Chroniques
9 Avril 2024
Le Canada a besoin d’asymétrie
- Partager
Jean-Marie Nadeau
jmlacadie1@gmail.com
La mort récente de Benoit Pelletier, un grand ami de l’Acadie, ramène à la surface de nécessaires réflexions sur la façon dont le Canada est constitué. Monsieur Pelletier était un grand constitutionnaliste, friand de la thèse d’un Canada asymétrique.
Je ne le connaissais pas assez pour savoir si sa conception d’un Canada asymétrique était la même que Joe Clark. Des experts en droit constitutionnel tels que Michel Doucet et Serge Rousselle seraient plus aptes que moi à discerner les subtilités concernant la similitude de points de vue entre Clark et Pelletier sur cette asymétrie canadienne. Ce qui m’importe, c’est que je suis moi-même un partisan d’un Canada asymétrique. Ce que ça veut dire, c’est que l’on perçoit le Canada comme étant constitué de cinq grands blocs, à savoir l’Atlantique, le Québec, l’Ontario, l’Ouest canadien et la Colombie-Britannique. Les trois Territoires (Yukon, Nunavut et Nord-Ouest) seraient rattachés à leur bloc régional limitrophe tout en conservant leurs pouvoirs constitutionnels actuels.
Une telle reconnaissance entraîne qu’il est difficile pour le gouvernement fédéral de développer des politiques nationales uniformes et applicables à chacun des blocs. C’est en ce sens que nous réclamions dernièrement, pour l’Atlantique, une application d’exception quant à l’accueil des étudiants étrangers. De par ce fait, nous clamions que l’Atlantique ne pouvait supporter l’entièreté de cette nouvelle politique fédérale sans subir des blessures profondes difficilement soignables.
Il est heureux de constater que même si l’asymétrie canadienne n’est pas formellement reconnue et ancrée, nous nous retrouvons avec des lois fédérales appliquées asymétriquement. Tout de suite, nous pensons à la loi sur les garderies à 10 dollars par jour. Le Québec en a été exempté parce qu’il était à l’avant-garde de toutes les provinces. Mais le Québec reçoit quand même des compensations méritées pour ce faire.

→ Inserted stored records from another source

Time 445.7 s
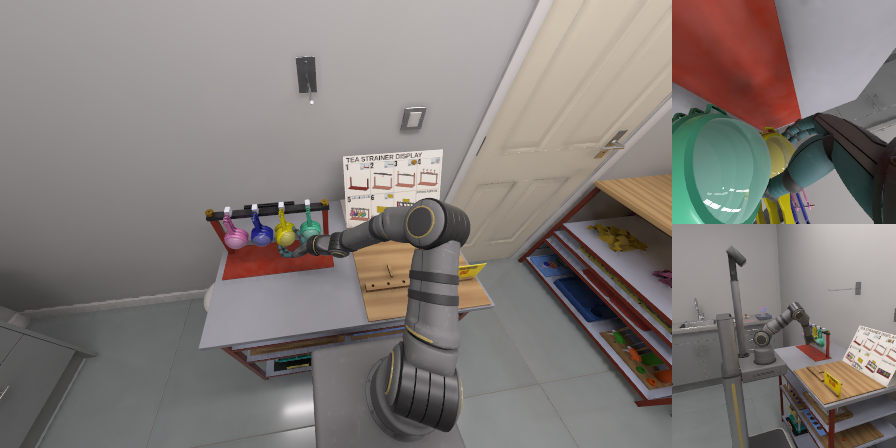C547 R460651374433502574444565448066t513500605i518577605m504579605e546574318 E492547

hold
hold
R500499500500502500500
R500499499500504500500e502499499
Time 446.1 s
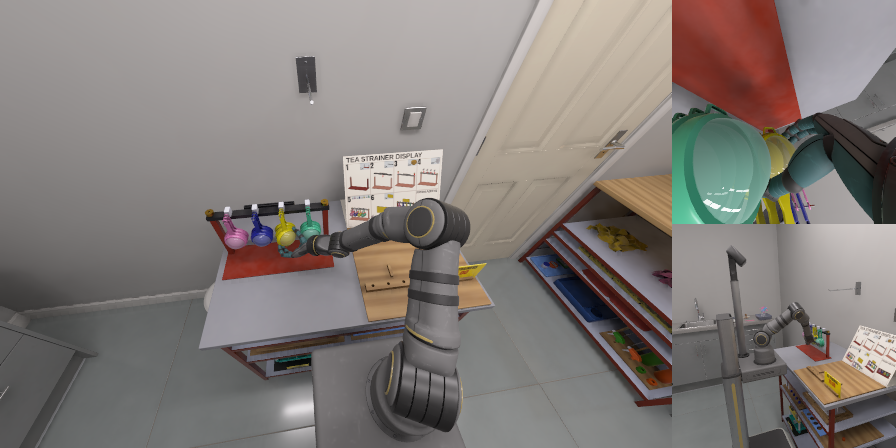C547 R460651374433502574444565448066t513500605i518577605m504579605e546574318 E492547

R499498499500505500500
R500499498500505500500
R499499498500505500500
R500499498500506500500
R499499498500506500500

Quand nous regardons du côté de l’assurance-emploi, l’application de la loi se fait de façon asymétrique. En effet, le Canada est divisé en régions, et même en sous-régions. De plus, le Canada a développé des agences de développement économique comme l’APÉCA (Agence de promotion économique du Canada Atlantique). Ce faisant, nous définissons un Canada de cinq régions.
Dernièrement, nous avons remarqué un phénomène semblable dans le dossier de la taxe carbone. Deux provinces, le Québec et la Colombie-Britannique, ainsi que les Territoires du Nord-Ouest, sont exemptés de cette taxe car elles ont mis en place leur propre politique de réduction des émissions de carbone.

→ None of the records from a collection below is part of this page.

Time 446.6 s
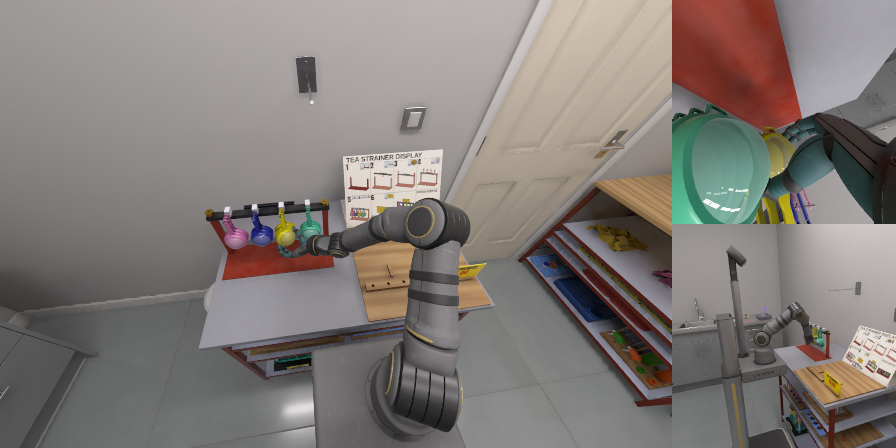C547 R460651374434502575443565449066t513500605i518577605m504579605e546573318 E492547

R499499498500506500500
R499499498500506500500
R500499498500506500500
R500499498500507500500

La remontée du nationalisme québécois, avec la possibilité d’un retour du Parti québécois au pouvoir, va obliger le Canada à se redéfinir. Ce n’est pas de la fabulation : c’est de la “realpolitik”. Le gouvernement fédéral vient de donner une douche froide au Québec, en lui refusant de rapatrier l’ensemble des pouvoirs en matière d’immigration. Une telle gifle vient attiser nécessairement la ferveur nationaliste.
Par ailleurs, les pronostics les plus probants laissent entrevoir l’élection d’un gouvernement conservateur pour 2025. Justin Trudeau aura perdu une bonne occasion de se retirer pendant qu’il est encore temps. Nous ne connaissons pas les visées constitutionnelles de Pierre Poilièvre. Traditionnellement, le Parti conservateur fédéral est moins centralisateur que le Parti libéral fédéral. Est-ce que ça pourrait dire qu’il y aura plus de flexibilité constitutionnelle sous un gouvernement conservateur? Nous réalisons que Poilièvre n’est pas un autre Mulroney, mais qui est-il?
Le Canada est un grand pays, peut-être trop grand. Il pourrait même être subdivisé en cinq pays tel que défini plus haut par l’énoncé des cinq régions. C’est un peu ce que prônait Gilles Duceppe, ancien chef du Bloc québécois. Mais ne nous dispersons pas. Plus que jamais à l’avenir, il faudra que le gouvernement fédéral développe de plus en plus systématiquement des politiques qui s’ajustent aux cinq régions. Il sera de plus en plus difficile de développer des politiques nationales qui puissent s’appliquer uniformément à l’ensemble du Canada.